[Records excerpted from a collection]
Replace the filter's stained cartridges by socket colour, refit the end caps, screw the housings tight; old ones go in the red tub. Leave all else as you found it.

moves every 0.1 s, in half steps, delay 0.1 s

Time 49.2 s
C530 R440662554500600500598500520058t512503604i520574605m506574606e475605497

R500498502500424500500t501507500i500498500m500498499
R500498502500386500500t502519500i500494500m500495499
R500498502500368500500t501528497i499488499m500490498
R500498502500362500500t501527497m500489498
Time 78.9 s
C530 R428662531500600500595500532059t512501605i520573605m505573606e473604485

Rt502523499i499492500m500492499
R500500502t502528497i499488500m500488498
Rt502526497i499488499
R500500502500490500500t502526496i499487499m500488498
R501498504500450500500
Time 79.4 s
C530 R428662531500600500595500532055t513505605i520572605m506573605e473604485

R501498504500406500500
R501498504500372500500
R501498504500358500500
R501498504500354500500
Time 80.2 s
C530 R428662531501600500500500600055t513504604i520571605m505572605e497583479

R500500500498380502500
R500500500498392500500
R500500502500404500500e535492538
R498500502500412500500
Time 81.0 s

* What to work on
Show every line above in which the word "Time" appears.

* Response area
Time 49.2 s
Time 78.9 s
Time 79.4 s
Time 80.2 s
Time 81.0 s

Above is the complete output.